Homestyle Chicken Pot Pie Recipe
Description
This homestyle chicken pot pie recipe is a classic comfort food. It’s full of creamy and flavorful ingredients like chicken, carrots, celery, and potatoes, all in a buttery and flaky homemade crust. This pot pie is the perfect hearty winter meal to serve for family dinners. The ingredients for this recipe are easy to find at your local grocery store and can be prepared in a standard 9-inch pie dish.
Prep Time
It takes about 30 minutes to prepare this recipe. You will need to pre-cook the chicken, prepare the vegetables, and make the dough for the crust. Additionally, you will need to prepare the filling and assemble the pie.
Cook Time
It takes about 45 minutes to bake this chicken pot pie. The crust is made with butter and needs to be cooked in the oven until it is golden brown and flaky. The filling is cooked in the oven until it is bubbling and the chicken is cooked through.
Ingredients
- 2 chicken breasts
- 1 cup diced carrots
- 1 cup diced celery
- 1 cup diced potatoes
- 1/2 cup butter
- 1/4 cup flour
- 1/2 cup chicken broth
- 1/4 cup milk
- 1/2 teaspoon salt
- 1/4 teaspoon pepper
- 1/4 teaspoon garlic powder
- 2 tablespoons chopped fresh parsley
- 2 (9-inch) unbaked pie crusts
Instructions
1. Preheat the oven to 375°F.
2. Cook the chicken breasts in a large skillet over medium heat until cooked through. Once cooked, let cool and then dice into cubes.
3. In the same skillet, add the carrots, celery, and potatoes. Cook until softened, about 10 minutes.
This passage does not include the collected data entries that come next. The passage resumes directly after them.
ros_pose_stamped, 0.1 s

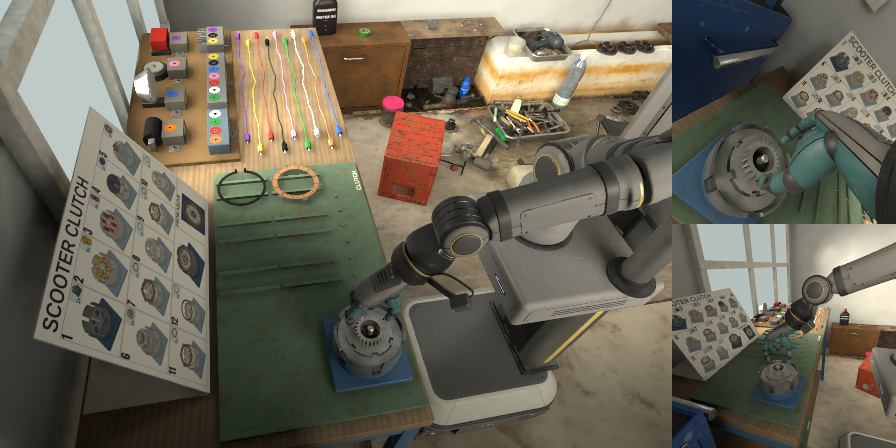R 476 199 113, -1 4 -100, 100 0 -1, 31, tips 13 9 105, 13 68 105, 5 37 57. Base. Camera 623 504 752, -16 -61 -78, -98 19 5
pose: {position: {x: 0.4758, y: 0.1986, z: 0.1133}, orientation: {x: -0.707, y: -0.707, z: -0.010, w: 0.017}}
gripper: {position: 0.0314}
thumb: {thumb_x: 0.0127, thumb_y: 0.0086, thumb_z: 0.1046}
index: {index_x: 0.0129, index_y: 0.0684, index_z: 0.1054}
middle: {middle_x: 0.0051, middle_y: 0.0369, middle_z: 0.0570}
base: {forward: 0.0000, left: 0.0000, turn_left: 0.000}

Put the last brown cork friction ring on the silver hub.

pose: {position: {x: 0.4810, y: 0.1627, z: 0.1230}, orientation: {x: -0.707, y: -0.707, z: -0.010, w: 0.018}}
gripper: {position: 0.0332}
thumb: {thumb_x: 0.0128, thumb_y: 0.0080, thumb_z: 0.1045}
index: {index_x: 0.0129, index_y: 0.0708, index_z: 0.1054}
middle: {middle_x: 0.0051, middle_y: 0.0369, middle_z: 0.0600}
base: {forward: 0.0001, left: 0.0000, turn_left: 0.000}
4. In a small saucepan, melt the butter over medium heat. Whisk in the flour until smooth and cook for 1 minute. Slowly whisk in the chicken broth, milk, salt, pepper, and garlic powder. Continue to whisk until the sauce is thick and bubbly.
5. Add the cooked chicken and vegetables to the sauce and stir to combine. Cook for 5 minutes, stirring occasionally. Remove from the heat and stir in the parsley.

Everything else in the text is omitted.